• Pyvene

    Pyvene is an open source interpretability tool made by Zhengxuan Wu.

    We aim to utilize and contribute to this fantastic resource!

  • Published Research

    Our primary contribution to the world is academic papers.

    Check out our research timeline below!

  • Causal Abstraction

    Mechanistic interpretability research analyzes internals of an AI.

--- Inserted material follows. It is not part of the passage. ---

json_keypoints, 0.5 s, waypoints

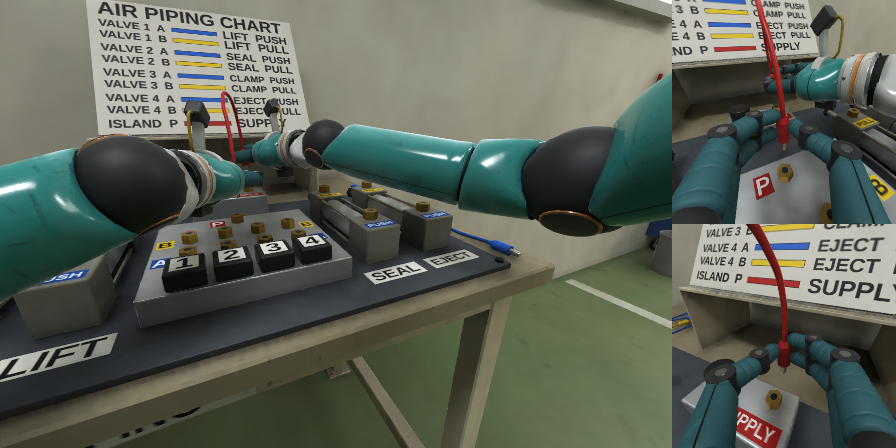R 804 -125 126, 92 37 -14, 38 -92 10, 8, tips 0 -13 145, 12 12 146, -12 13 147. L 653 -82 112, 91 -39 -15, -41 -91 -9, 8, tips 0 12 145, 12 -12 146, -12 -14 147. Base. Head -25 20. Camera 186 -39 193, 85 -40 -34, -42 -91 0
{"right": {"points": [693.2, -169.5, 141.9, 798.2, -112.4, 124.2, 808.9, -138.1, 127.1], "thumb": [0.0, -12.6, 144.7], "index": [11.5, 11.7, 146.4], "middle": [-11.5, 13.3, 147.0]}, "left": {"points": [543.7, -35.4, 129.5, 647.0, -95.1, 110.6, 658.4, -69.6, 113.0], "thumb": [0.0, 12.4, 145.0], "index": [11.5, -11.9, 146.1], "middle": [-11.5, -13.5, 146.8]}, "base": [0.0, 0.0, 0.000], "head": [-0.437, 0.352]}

    We want to ground the field in a formal theory of causal abstraction.

Research Timeline

June 2023

Pr(Ai)²R Group is founded by Atticus Geiger.

September 2023

Rigorously Assessing Natural Language Explanations of Neurons

An audit of Open AI’s Language models can explain neurons in language models in which GPT-4 provides text explanations of neurons in GPT-2. Jing Huang at Stanford led the effort to evaluate the explanation texts provided by GPT-4 under the supervision of Chris Potts. Atticus Geiger contributed as a Pr(Ai)²R Group member. The project culminated to a best paper award at BlackBoxNLP 2023.

October 2023

Linear Representations of Sentiment in Large Language Models

An analysis of how positive and negative sentiment is represented in language models. Curt Tigges and Oskar Hollinsworth led the project as SERI MATS interns. Neel Nanda supervised the project and Atticus Geiger contributed as a Pr(Ai)²R Group member.

January 2024

A Reply to Makelov et al. (2023)’s “Interpretability Illusion” Arguments

A critical response that challenges the notion of illusion presented Is This the Subspace You Are Looking for? An Interpretability Illusion for Subspace Activation Patching. Zhengxuan Wu led the project under the supervision of Noah Goodman. Atticus Geiger contributed as a Pr(Ai)²R Group member.

February 2024

RAVEL: Evaluating Interpretability Methods on Disentangling Language Model Representations

A benchmark for evaluating interpretability methods that localize high level concepts to features inside deep learning models. Jing Huang at Stanford led the effort under the supervision of Atticus Geiger, a Pr(Ai)²R Group member.

March 2024

pyvene: A Library for Understanding and Improving PyTorch Models via Interventions

A open-source Python library that supports customizable interventions on a range of different PyTorch modules. Created by Zhengxuan Wu with Atticus Geiger contributing as a Pr(Ai)²R Group member.

April 2024

ReFT: Representation Finetuning for Language Models

An activation steering method that learns task-specific interventions on hidden representations of a frozen base model. ReFT outperforms parameter efficient fine-tuning methods such as LoRA on a variety of tasks. Led by Zhengxuan Wu and Aryaman Arora with Atticus Geiger contributing as a Pr(Ai)²R Group member.